There’s no one more popular on Houston radio than Roula Christie part of the Roula and Ryan team on KRBE.

But it was this mold in her house making her kids sick that still makes her cry years later.

“It’s almost like a haze now because when you’re in it, it’s so much that when I think about it, I mean, I can’t I mean, how could we not know that that the child was sick because of the house,” said Roula Christie.

A house she says she had to abandon because the mold was that bad.

“It’s because of the very air he breathes in the house that we think is the safest place for him,” continued Roula.

Roula blames the builder for construction defects that caused the mold that was also behind the walls and the idea Texas would make it easier for homebuilders to conceal sick houses pisses her off.

“I don’t live in that dream house anymore because it turned into a nightmare, and it was his fault. We did nothing to cause this to our family. Nothing,” expressed Roula.

We want to let you know that Ashley’s daughter is better now, but only because her family found hidden dangers behind the walls.

“Within three months of leaving this home that was filled with mold.
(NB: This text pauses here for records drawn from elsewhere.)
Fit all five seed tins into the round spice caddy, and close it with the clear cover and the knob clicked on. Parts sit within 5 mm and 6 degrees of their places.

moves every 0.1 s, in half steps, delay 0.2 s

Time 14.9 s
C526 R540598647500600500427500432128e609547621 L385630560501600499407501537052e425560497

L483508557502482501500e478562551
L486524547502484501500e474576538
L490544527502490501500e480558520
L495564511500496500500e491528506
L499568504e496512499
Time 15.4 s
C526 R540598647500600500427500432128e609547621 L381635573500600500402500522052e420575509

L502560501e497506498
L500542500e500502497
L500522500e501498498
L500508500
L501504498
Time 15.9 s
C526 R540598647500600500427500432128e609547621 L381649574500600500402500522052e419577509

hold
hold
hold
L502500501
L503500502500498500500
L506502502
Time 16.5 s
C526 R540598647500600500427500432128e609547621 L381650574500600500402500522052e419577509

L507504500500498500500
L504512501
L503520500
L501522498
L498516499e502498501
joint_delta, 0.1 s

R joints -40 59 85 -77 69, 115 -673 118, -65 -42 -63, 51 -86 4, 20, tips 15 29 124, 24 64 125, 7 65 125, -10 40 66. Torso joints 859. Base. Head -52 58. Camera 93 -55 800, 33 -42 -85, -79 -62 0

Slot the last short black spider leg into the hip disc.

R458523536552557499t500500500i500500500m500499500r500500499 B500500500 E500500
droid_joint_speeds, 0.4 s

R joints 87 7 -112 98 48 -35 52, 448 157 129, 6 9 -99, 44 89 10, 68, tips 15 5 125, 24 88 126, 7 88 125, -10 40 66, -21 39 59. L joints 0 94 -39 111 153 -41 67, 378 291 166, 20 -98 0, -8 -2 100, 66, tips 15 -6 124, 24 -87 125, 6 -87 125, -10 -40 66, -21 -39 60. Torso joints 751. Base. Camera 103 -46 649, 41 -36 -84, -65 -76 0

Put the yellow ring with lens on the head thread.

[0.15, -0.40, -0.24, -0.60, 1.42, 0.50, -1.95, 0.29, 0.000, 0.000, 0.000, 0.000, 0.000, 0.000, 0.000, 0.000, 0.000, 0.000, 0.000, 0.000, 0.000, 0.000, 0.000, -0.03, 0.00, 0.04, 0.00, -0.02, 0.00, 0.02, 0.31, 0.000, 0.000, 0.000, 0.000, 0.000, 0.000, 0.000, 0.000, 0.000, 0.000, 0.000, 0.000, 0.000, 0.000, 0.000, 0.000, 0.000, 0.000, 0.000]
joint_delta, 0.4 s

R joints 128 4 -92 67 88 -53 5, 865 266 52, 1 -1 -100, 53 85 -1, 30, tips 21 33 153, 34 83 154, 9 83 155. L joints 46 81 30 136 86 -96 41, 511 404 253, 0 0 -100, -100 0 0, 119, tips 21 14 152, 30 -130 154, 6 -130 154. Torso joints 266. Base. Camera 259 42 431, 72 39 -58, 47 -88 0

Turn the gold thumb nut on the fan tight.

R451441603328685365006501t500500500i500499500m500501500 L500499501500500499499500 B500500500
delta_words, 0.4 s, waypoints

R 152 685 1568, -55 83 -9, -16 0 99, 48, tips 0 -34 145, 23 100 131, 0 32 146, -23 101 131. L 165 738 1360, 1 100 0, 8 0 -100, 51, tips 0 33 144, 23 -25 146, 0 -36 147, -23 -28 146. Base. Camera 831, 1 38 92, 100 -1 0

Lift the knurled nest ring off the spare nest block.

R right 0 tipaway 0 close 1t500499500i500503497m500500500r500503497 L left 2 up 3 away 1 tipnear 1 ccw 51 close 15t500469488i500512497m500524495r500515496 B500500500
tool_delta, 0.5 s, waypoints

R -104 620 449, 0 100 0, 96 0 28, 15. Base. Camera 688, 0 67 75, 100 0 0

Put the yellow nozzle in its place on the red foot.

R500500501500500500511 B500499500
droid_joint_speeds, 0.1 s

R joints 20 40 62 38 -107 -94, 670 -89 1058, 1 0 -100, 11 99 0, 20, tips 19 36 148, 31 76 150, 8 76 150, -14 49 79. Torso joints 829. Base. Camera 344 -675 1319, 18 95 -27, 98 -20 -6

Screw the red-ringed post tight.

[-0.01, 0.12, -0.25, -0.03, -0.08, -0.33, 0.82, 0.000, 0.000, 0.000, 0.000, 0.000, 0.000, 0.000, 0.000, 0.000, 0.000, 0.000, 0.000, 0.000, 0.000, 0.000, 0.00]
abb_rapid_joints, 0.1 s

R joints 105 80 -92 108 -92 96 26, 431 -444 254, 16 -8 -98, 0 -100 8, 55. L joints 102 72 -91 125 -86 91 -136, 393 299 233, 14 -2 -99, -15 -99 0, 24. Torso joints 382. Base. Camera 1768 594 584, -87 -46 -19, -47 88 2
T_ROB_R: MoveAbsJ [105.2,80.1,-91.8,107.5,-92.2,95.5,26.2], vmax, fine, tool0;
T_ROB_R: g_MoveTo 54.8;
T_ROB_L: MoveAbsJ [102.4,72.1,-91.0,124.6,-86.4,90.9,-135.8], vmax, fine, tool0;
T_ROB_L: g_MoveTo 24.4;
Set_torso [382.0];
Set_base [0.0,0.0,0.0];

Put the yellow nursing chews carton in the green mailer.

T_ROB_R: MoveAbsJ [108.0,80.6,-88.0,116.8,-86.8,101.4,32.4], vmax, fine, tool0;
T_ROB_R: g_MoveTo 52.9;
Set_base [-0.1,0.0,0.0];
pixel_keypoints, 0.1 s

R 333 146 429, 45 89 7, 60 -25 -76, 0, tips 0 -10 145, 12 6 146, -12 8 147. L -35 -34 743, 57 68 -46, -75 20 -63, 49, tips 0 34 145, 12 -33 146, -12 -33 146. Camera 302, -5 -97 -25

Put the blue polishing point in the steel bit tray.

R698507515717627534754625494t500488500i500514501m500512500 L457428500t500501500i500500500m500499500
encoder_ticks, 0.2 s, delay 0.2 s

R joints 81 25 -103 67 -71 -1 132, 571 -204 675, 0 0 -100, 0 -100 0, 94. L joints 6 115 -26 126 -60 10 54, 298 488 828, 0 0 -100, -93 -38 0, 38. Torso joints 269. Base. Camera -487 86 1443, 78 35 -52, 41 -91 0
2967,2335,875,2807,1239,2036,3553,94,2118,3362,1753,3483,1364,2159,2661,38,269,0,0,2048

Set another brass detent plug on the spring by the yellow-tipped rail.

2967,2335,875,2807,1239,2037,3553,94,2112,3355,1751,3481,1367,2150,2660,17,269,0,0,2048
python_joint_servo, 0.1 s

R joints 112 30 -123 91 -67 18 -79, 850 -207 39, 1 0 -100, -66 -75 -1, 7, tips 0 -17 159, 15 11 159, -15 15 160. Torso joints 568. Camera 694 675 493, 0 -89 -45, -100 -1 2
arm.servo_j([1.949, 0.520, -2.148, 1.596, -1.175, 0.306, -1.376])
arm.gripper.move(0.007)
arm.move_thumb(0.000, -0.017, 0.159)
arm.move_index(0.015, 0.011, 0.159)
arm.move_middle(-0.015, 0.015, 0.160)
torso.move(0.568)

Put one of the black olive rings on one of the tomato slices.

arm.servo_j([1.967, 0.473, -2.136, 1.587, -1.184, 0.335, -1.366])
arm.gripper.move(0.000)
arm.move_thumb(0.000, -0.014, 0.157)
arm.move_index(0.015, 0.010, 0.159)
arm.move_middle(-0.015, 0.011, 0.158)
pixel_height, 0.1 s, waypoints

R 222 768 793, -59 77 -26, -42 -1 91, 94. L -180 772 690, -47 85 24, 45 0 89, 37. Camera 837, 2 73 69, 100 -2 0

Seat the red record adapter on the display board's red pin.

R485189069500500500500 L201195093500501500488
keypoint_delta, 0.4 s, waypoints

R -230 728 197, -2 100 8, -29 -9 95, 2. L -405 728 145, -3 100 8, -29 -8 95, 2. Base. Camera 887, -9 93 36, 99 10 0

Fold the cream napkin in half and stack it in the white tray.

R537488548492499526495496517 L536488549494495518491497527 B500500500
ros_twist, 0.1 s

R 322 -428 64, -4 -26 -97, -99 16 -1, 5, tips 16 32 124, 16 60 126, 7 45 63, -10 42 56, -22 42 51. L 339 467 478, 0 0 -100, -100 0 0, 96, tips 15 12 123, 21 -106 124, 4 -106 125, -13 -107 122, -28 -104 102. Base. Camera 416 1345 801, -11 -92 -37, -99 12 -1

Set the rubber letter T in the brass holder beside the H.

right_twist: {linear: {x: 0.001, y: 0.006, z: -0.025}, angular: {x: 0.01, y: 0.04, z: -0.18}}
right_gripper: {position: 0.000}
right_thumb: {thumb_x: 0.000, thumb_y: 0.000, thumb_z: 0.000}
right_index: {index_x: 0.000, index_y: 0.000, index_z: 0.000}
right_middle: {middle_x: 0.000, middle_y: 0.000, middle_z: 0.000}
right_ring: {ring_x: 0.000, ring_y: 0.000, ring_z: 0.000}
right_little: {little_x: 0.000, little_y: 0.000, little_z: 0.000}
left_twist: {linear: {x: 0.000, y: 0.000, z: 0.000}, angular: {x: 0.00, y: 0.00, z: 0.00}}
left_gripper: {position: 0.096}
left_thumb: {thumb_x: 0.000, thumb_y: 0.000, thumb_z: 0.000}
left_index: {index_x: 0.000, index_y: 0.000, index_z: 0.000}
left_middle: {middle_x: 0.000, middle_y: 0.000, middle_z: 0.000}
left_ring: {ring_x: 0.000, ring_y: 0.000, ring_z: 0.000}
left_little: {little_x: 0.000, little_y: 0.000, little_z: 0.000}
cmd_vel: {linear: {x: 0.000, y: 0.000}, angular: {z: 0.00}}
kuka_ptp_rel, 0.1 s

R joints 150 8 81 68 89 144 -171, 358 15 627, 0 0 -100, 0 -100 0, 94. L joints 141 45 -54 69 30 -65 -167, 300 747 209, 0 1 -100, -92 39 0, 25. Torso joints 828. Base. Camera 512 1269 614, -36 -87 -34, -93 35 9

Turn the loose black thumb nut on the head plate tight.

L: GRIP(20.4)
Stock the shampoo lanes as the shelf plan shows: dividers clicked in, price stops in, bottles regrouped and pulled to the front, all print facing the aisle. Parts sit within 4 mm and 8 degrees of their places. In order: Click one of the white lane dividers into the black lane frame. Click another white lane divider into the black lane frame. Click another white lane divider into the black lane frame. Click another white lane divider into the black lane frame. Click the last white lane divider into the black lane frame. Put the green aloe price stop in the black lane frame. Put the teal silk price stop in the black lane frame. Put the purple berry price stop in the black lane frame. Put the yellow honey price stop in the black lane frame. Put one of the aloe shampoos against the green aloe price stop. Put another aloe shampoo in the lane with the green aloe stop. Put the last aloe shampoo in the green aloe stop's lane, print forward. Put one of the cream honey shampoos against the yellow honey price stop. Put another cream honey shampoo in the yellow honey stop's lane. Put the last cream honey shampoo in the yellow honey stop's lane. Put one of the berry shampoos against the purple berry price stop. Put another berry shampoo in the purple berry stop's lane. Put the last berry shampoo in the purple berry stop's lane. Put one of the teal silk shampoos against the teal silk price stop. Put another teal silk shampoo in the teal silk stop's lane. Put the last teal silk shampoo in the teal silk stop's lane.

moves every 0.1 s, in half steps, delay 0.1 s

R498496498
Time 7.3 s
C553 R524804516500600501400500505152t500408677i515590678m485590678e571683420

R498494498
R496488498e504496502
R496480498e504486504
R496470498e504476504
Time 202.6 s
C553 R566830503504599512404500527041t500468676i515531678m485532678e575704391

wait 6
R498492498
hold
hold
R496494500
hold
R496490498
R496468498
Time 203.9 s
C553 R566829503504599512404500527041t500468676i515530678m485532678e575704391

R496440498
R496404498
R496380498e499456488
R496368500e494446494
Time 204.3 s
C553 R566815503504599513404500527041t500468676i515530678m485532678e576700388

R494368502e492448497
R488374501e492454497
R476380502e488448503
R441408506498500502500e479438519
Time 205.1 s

She could speak completely clear sentences, never needed speech therapy, and has not needed it since,” said Olive.

That’s why this mom feels so betrayed, so suspicious of what this mold advisory board will do to protect the people who are building sick homes.

“I’m devastated for Texas homeowners; the testing being done the way it is now is the only way that you will truly know if a wall is healthy or if it is not. If this change is made, it will unequivocally ruin the ability for a homeowner to know if their home is filled with mold,” expressed Ashley Olive.

Maybe the TDLR board should be spending their time putting together a public database of the builders building the most sick homes.

Wait a second, that makes way too much sense.